Dr. Young, I wasen't completely clear on my previous post on the cd4 levels and it is pertinent.The 750-1200 numbers were while on treatment.really their was maybe one or 2 around 750 and 3 or 4 over 1000 the rest always came around 900.This was during continuous treatment and (very long story)VERY unorthox year of substanstially self imposed reduced dosages(I know VERY BAD and I would never attempt this on my own again)but by some miracle it did not result in any resistance(how this happened is beyond me)this was a while ago and everything has been and is currently fine.The point I wanted to make was treatment naive my cd4 was quite lower, the absolute lowest was around 400.So does this make me less than "ideal".I know there are alot of other criteria involved and of course I will consider all with my practioner, but how does the 400 number pre treatment affect your thoughts?(P.S. it wasen't always 400 it just naturally declined over a few years of monitoring from probably somewhere mid 600's)Thank you.

Response from Dr. Young

The 400 CD4 count probably doesnt dramatically change things, since it is still above the level at which many would recommend starting therapy.
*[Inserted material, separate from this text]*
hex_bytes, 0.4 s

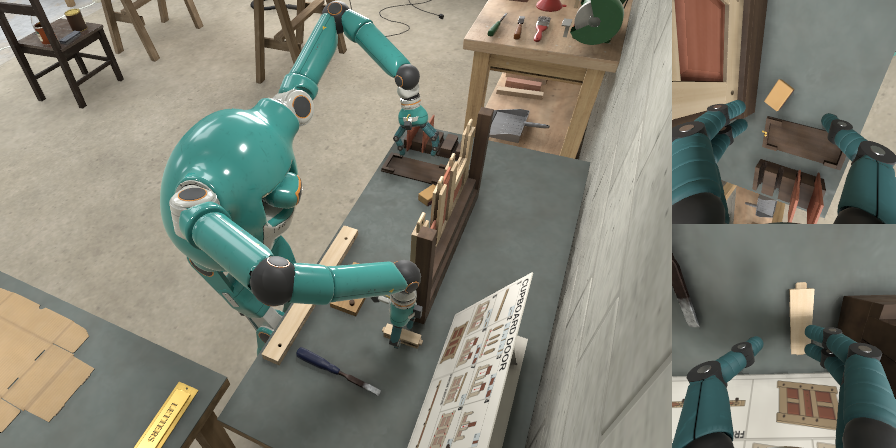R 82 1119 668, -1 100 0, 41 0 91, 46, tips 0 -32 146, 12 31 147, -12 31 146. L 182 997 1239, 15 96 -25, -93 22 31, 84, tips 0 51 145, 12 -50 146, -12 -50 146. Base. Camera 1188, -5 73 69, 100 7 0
Yes, self-imposed dose reductions are a really bad thing, since they can place you at significant risk for developing drug resistance.

One important, but theoretical area to consider is how to best stop therapy-- that is to say that the general goal is to have all of your medications leave your body at the same time; this can be challenging, since some drugs have different half-lives in the body (efavirenz or tenofovir, for example). Make sure that if you ultimately decide on stopping, that you ask your healthcare provider for advice on how to best stop medications.